Jakarta, Fireflycinema –
Teater Koma bersiap mementaskan naskah Matahari Papua yang merupakan naskah terakhir yang ditulis oleh Nano Riantiarno, sutradara, penulis, sekaligus pendiri Teater Koma.
Naskah ini akan dipentaskan pada 7 hingga 9 Juni 2024 di Graha Bhakti Budaya, Taman Ismail Maruzki, Jakarta pusat.
Jauh sebelum nantinya dipentaskan dalam durasi lebih dari dua jam, Matahari Papua ternyata lahir dari drama pendek yang dibuat Nano Riantarno pada 2014.
Naskah Matahari Papua hanya berdurasi 45 menit saat dipentaskan di Galeri Indonesia Kaya kala itu. Ketika naskah berkembang menjadi naskah drama panjang, Nano Riantarno pun sempat yakin akan menyutradarai.
IKUTI QUIZ
Diungkap oleh Ratna Riantiarno, istri mendiang Nano sekaligus produser pementasan Teater Koma kali ini, sang suami sempat membicarakan soal naskah kepada pemain musik hingga artistik.
“Matahari Papua sudah sempat dibahas oleh Pak Nano kepada para penata sebetulnya. Pak Nano yakin sekali akan menyutradarai naskahnya ini, jadi dia udah ngomong kepada penata musiknya, kepada penataan artistiknya, semua sudah sempat beberapa kali rapat,” cerita Ratna dalam konferensi pers yang digelar di Galeri Indonesia Kaya, Jakarta Pusat, Rabu (29/5).
Teater Koma siap pentaskan naskah Matahari Papua karya terakhir Nano Riantiarno/ Foto: Dini Astari
|
Keinginan Nano Riantiarno untuk menyutradarai Matahari Papua harus pupus dipisah ajal. Kini, bangku sutradara itu diisi oleh Rangga Riantarno, putranya.
Rangga menyebut persiapan dilakukan layaknya produksi Teater Koma sebelum sang ayah berpulang. Untuk menghidupkan napas Nano dalam proses latihan, Rangga sengaja memajang foto Nano di sanggar.
“Di sanggar kita taruh fotonya Pak Nano. Kalau pemain dan pemusik itu langsung ngelihat fotonya Mas Nano, jadi ya kayak diplototin gitu.

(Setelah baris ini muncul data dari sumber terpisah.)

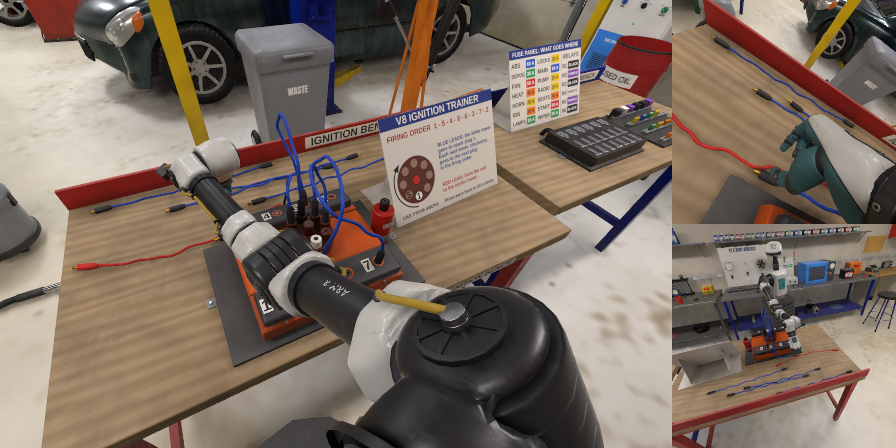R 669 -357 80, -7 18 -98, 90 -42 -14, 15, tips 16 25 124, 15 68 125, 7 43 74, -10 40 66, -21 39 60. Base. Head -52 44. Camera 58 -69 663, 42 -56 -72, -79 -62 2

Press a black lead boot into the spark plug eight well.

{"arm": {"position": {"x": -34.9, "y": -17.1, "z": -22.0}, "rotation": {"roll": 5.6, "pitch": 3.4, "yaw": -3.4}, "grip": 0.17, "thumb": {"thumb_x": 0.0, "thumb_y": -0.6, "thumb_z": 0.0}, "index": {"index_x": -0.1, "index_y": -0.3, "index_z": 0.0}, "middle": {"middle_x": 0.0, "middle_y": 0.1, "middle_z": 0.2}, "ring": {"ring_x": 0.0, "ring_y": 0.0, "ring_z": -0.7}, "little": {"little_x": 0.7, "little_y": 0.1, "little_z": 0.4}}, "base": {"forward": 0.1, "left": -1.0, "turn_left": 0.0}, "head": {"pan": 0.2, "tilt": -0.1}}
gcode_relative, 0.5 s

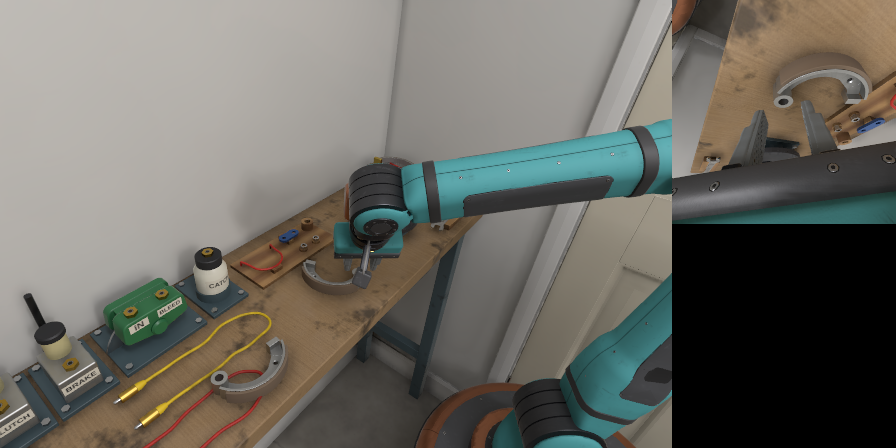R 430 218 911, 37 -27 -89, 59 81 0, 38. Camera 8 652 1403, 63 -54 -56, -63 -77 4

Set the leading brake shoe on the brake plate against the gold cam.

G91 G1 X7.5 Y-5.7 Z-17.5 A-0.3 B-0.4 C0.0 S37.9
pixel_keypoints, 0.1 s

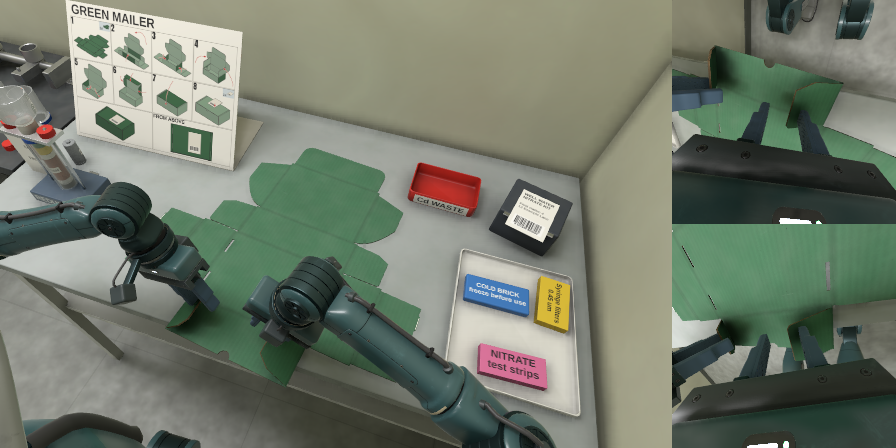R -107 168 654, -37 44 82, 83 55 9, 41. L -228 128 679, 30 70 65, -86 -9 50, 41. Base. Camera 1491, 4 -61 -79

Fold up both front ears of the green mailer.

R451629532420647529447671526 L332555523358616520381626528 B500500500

Jadi latihannya harus bener, harus fokus,” kata Rangga seraya tertawa.
Bicara soal pesan yang dibawa lewat Matahari Papua, Ratna menjelaskan bahwa naskah ini bicara soal kemerdekaan.

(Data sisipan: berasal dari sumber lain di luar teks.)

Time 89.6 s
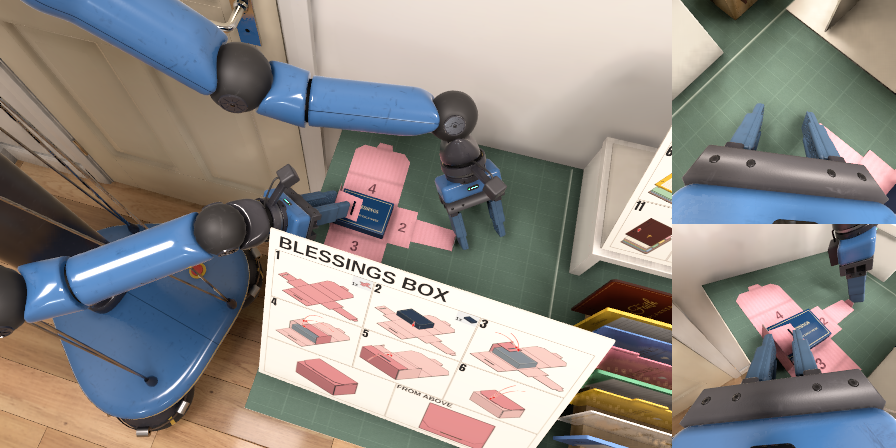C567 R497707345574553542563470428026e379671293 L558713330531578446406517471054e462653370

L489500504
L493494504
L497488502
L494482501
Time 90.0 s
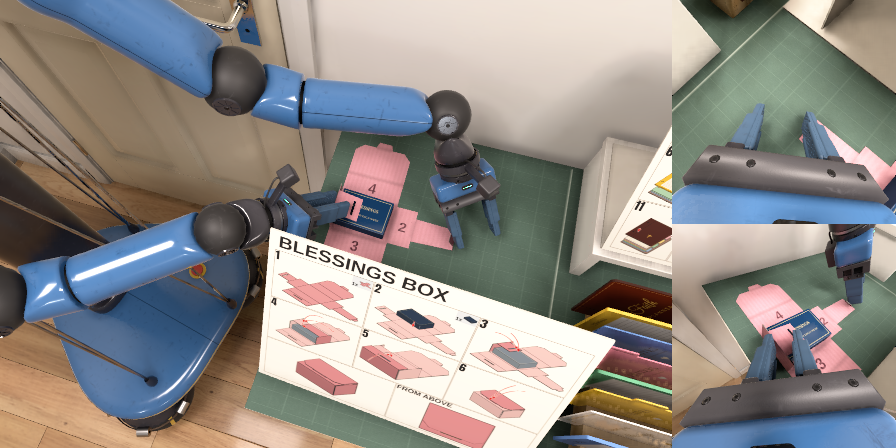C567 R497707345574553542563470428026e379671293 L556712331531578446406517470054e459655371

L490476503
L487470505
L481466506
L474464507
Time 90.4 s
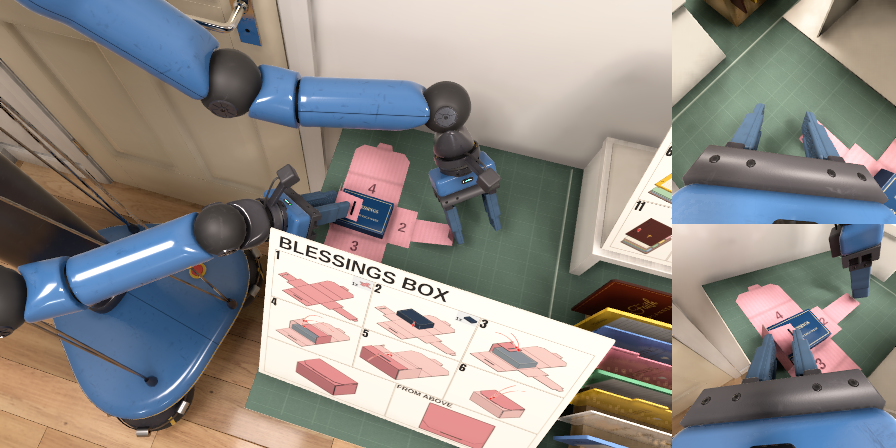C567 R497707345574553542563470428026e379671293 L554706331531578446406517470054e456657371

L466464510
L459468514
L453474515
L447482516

Bukan hanya soal kemerdekaan di Papua karena naskah ini berlatar tanah Papua, Matahari Papua sebenarnya bicara lebih dalam, yakni tentang kemerdekaan dalam diri seorang manusia.

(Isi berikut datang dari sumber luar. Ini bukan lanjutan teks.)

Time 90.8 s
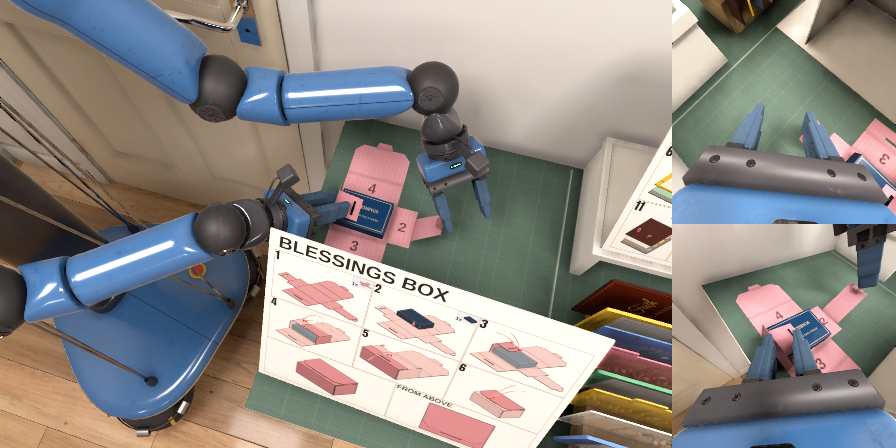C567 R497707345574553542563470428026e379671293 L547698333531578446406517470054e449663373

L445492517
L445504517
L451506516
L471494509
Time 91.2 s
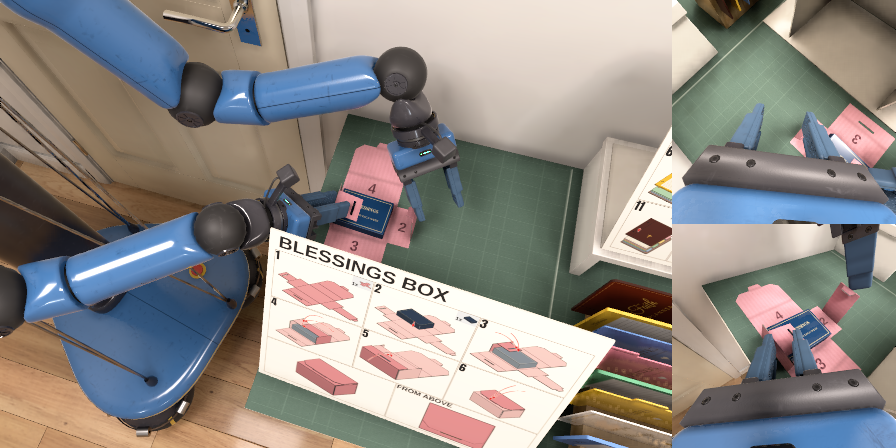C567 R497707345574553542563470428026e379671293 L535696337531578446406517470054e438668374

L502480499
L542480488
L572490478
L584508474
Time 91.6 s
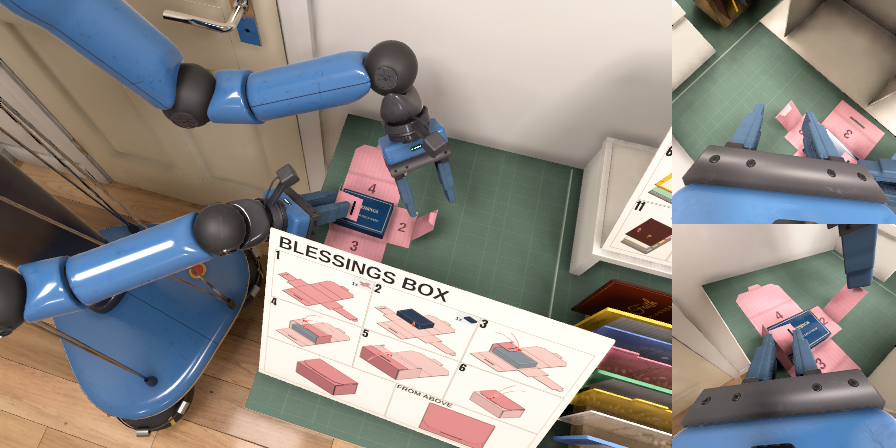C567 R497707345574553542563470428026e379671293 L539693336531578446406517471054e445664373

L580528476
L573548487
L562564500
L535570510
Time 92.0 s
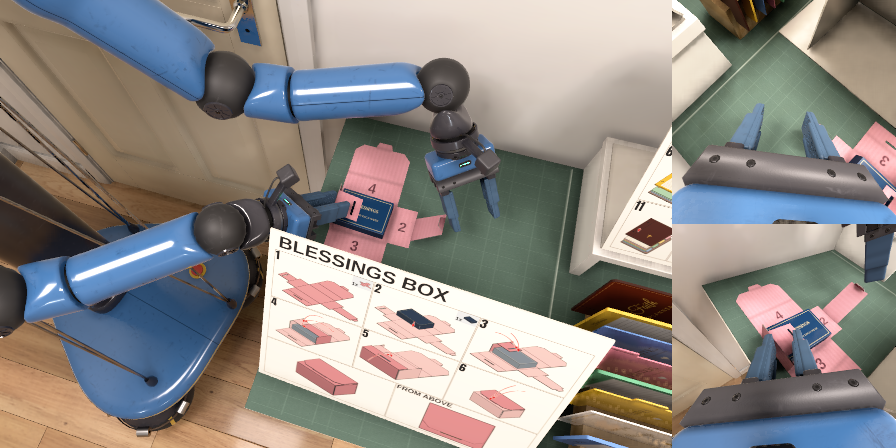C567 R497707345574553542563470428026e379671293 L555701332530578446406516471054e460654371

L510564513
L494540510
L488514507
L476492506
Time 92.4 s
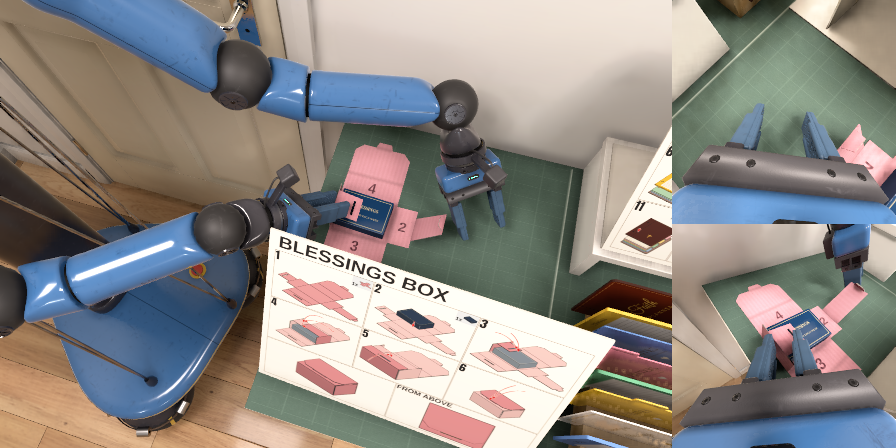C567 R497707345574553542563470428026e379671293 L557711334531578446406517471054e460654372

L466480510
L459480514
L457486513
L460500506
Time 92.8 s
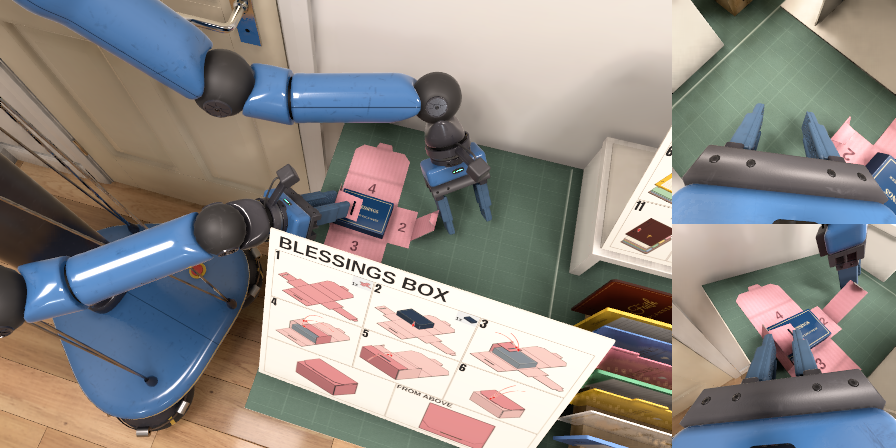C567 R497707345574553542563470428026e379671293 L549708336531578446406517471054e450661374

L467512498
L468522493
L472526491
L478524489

“Kalau kita lihat judulnya Matahari Papua sebetulnya apa yang ingin disampaikan adalah mengenai kemerdekaan, baik secara universal maupun individual. Tentu saja kita sebagai bangsa dan negara sudah merdeka, tapi apakah kita sebagai umat manusia sudah merdeka,” kata Ratna menjelaskan.
“Naskah ini berbicara soal kemerdekaan kita yang tentunya sekarang banyak yang menuntut merdeka. Jadi bukan bicara Papua langsung walau ceritanya Papua, ini bicara kemerdekaan,” tutupnya.
Berlatarkan tempat di wilayah Kamoro, Papua, Matahari Papua mengisahkan seorang pemuda bernama Biwar tumbuh dewasa, di bawah asuhan sang Mama, Yakomina, dan didikan Dukun Koreri. Saat mencari ikan, Biwar menolong Nadiva dari serangan Tiga Biawak, anak buah Naga, yang meneror Tanah Papua.
Biwar bercerita kepada Mamanya, sang Mama justru mengisahkan memori pahit. Papa dan tiga paman Biwar ternyata mati dibunuh Naga. Mama, yang sedang mengandung, lolos lalu melahirkan Biwar. Biwar lalu bertekad balas dendam, membunuh Sang Naga.